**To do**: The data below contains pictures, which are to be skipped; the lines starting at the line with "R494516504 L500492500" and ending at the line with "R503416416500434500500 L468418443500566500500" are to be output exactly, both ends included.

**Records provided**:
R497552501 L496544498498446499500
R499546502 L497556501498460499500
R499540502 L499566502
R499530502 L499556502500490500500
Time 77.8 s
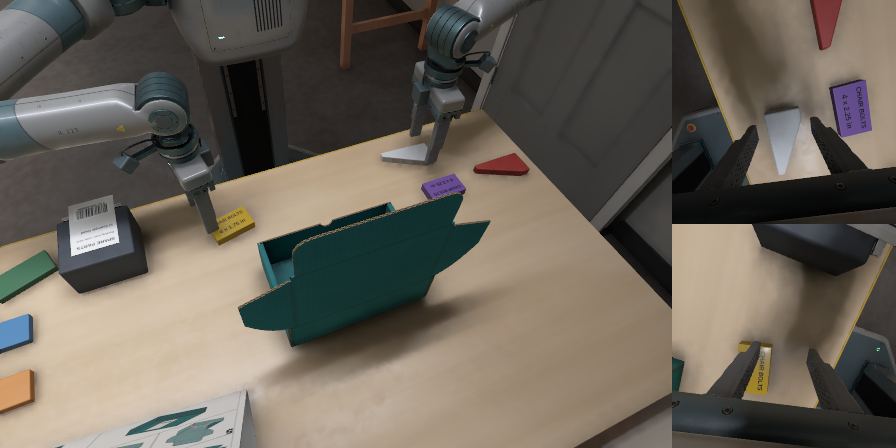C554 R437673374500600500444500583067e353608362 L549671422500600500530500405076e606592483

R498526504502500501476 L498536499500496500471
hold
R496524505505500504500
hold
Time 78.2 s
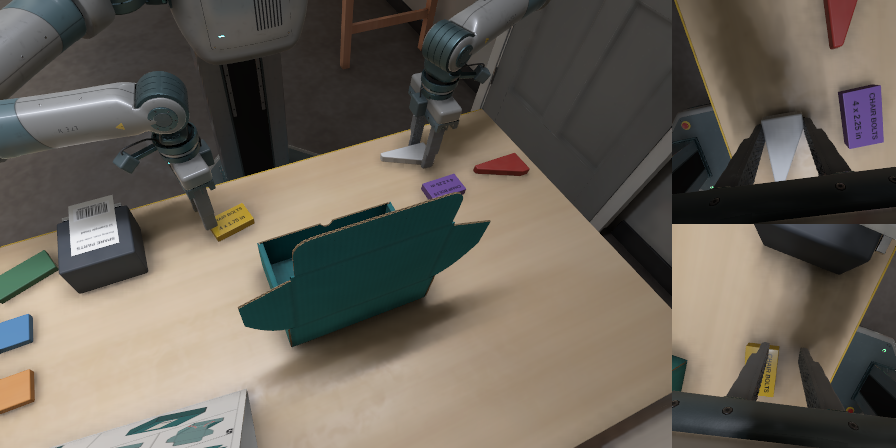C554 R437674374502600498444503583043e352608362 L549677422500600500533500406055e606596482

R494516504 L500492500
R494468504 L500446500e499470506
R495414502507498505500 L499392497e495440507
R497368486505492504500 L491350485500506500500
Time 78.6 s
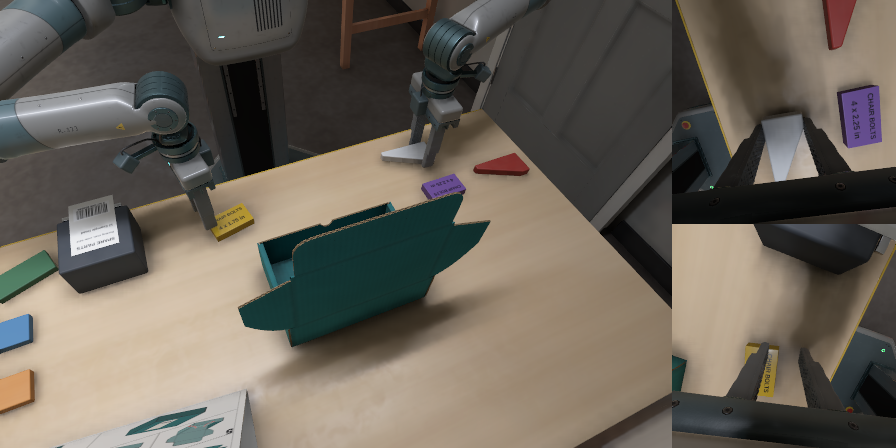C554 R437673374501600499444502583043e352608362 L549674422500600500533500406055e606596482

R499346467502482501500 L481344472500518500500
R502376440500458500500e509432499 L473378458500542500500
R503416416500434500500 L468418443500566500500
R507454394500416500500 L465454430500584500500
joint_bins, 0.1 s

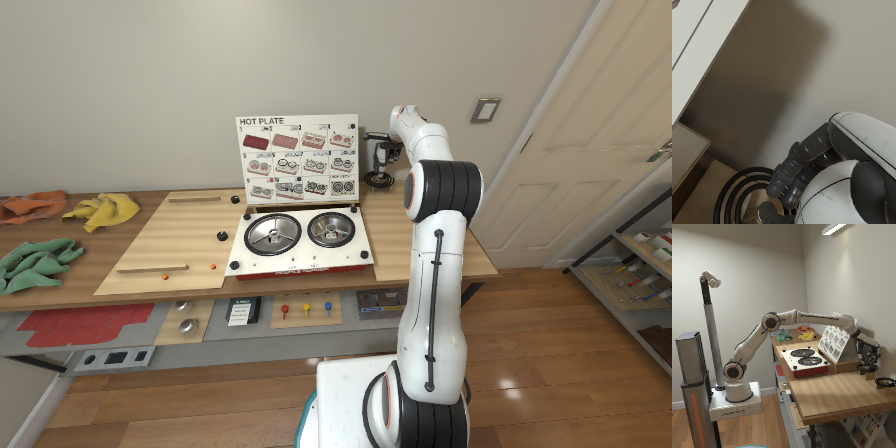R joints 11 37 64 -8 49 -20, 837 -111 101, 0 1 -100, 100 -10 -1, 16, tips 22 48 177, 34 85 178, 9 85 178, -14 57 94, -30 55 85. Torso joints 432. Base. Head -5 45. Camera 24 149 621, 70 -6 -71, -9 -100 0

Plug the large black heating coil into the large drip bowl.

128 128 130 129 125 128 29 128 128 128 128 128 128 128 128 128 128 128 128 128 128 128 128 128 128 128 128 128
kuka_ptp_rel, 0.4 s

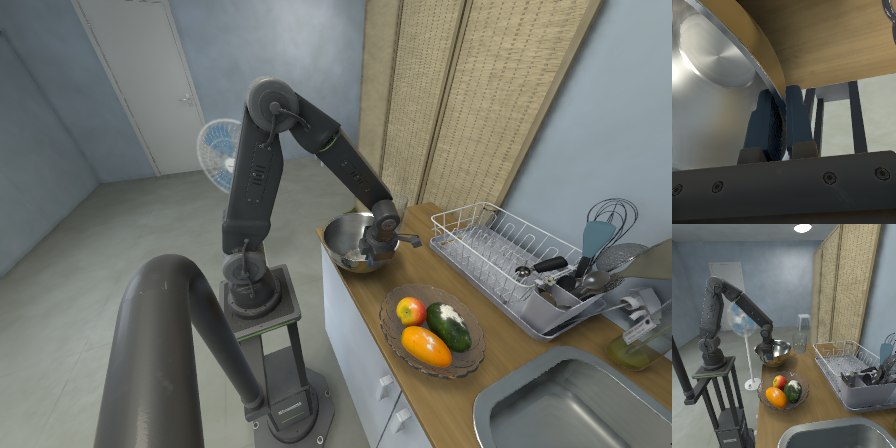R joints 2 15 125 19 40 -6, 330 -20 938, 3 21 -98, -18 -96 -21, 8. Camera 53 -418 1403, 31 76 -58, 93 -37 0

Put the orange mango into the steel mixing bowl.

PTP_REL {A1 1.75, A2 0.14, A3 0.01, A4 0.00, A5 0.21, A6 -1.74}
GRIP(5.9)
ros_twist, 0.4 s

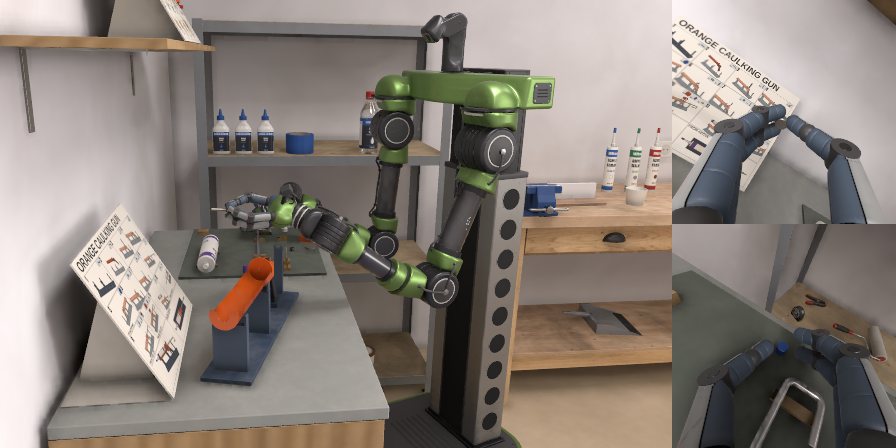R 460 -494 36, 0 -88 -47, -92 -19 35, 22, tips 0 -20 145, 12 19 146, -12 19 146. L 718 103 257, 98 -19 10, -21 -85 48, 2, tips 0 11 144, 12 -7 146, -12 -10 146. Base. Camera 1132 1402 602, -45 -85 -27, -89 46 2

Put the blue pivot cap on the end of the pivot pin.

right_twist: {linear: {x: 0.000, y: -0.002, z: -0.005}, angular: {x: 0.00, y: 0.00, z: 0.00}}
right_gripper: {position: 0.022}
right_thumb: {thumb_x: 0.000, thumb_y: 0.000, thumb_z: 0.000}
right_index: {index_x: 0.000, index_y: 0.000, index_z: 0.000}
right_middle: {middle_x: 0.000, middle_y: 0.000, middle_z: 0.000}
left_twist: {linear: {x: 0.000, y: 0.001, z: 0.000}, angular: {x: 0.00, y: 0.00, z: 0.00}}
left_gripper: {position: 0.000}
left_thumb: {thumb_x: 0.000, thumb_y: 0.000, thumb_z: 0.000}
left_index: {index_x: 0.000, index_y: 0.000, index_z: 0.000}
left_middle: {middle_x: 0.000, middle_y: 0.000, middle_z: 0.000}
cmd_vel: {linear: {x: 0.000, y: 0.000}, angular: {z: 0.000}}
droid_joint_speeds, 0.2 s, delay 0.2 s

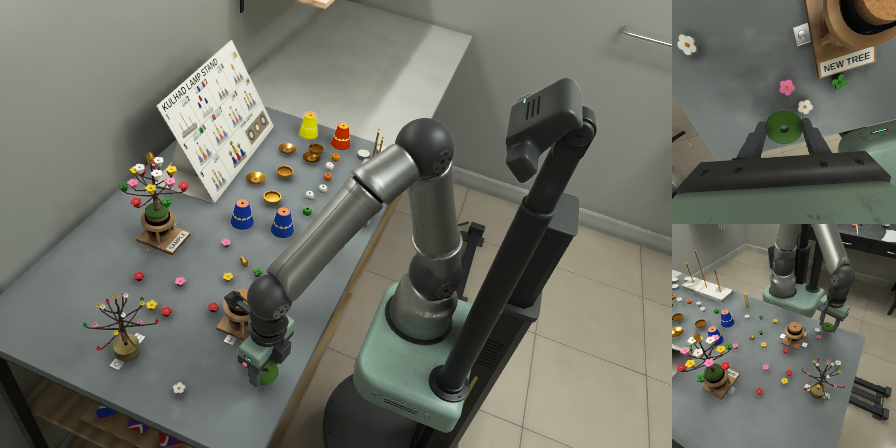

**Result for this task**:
R494516504 L500492500
R494468504 L500446500e499470506
R495414502507498505500 L499392497e495440507
R497368486505492504500 L491350485500506500500
Time 78.6 s
C554 R437673374501600499444502583043e352608362 L549674422500600500533500406055e606596482

R499346467502482501500 L481344472500518500500
R502376440500458500500e509432499 L473378458500542500500
R503416416500434500500 L468418443500566500500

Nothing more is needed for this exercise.